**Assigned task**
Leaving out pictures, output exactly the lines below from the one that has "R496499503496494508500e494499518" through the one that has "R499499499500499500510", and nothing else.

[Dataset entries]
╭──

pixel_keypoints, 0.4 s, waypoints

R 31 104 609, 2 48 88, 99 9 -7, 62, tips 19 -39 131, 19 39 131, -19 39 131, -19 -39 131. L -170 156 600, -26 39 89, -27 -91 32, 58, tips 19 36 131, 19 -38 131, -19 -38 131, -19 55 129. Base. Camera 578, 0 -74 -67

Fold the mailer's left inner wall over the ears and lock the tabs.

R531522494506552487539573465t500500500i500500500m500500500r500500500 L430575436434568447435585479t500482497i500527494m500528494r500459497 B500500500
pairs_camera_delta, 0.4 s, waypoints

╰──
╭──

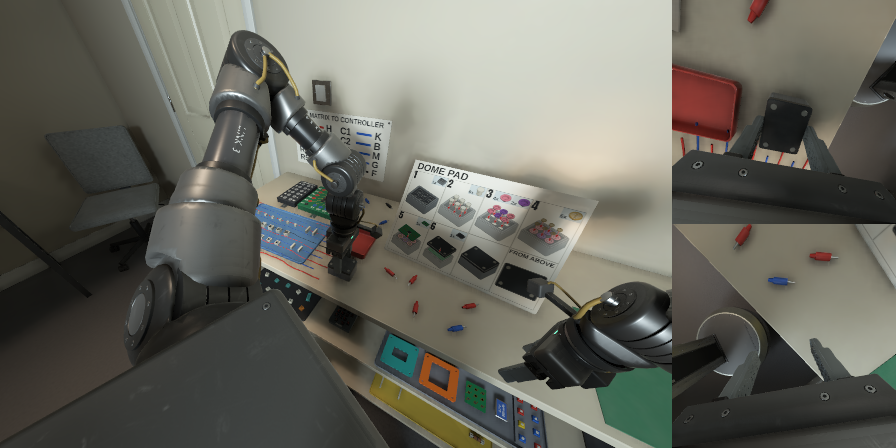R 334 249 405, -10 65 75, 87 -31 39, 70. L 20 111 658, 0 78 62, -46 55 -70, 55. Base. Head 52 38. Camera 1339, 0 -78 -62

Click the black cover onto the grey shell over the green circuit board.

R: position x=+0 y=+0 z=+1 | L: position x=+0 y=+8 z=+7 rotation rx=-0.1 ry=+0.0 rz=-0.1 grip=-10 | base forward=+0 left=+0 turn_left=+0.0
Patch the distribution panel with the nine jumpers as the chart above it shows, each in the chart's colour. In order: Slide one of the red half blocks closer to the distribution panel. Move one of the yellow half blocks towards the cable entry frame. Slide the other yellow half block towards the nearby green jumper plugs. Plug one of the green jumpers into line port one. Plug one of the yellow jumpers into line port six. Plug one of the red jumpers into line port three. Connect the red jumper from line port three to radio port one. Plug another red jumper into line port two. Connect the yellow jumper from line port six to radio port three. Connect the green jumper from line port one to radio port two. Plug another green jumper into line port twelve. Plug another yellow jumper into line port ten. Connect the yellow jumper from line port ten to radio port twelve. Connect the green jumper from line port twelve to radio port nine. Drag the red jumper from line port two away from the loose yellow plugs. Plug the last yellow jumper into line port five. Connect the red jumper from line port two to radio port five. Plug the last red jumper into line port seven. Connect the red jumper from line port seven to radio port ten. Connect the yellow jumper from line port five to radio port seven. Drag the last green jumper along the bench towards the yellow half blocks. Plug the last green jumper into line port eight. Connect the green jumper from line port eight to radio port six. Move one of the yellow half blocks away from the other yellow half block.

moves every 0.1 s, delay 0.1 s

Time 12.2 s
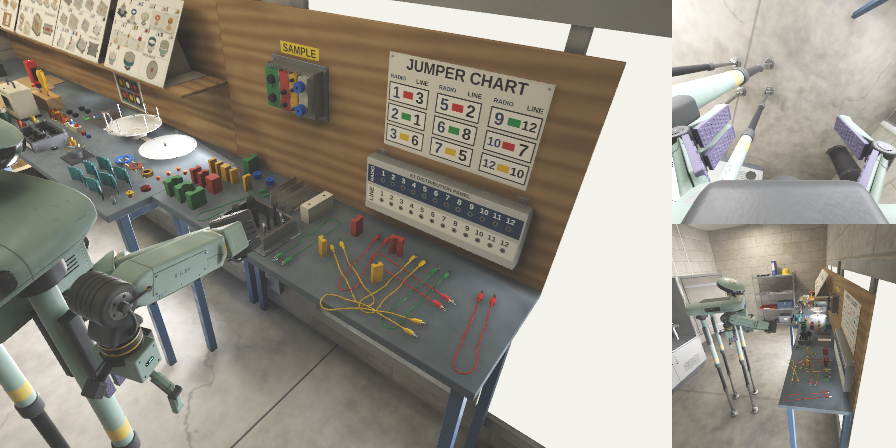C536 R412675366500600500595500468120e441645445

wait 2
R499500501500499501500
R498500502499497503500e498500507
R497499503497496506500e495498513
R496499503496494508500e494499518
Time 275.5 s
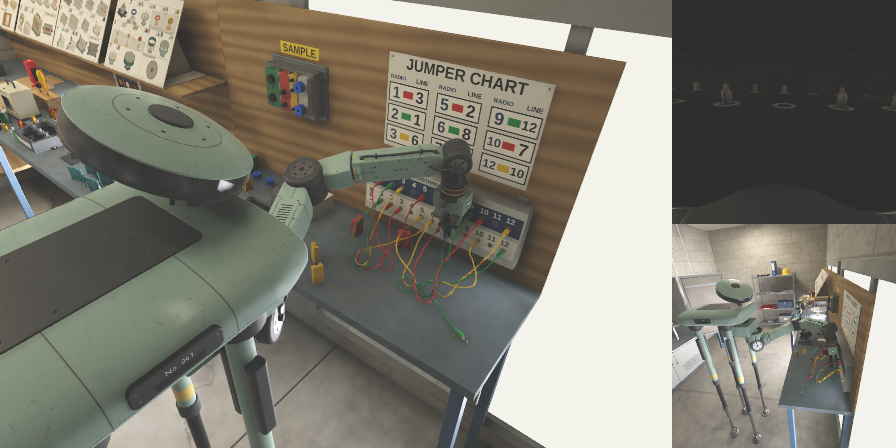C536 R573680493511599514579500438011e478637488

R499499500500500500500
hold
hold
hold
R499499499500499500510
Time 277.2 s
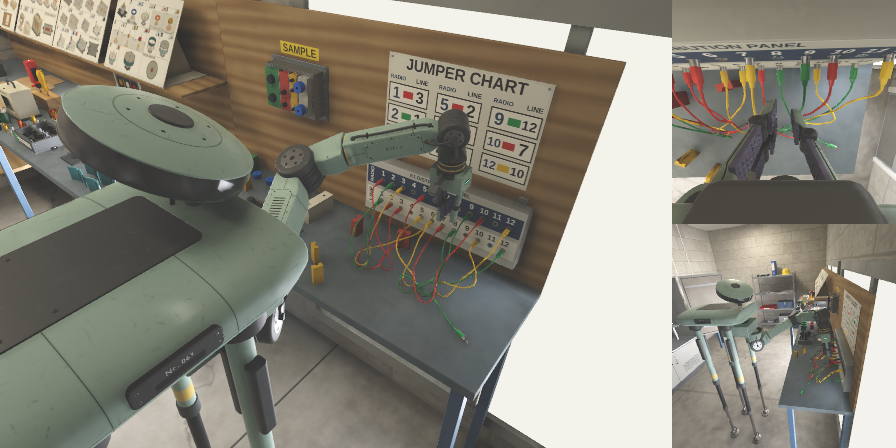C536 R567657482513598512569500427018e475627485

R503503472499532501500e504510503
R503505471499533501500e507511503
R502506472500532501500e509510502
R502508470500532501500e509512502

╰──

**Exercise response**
R496499503496494508500e494499518
Time 275.5 s
C536 R573680493511599514579500438011e478637488

R499499500500500500500
hold
hold
hold
R499499499500499500510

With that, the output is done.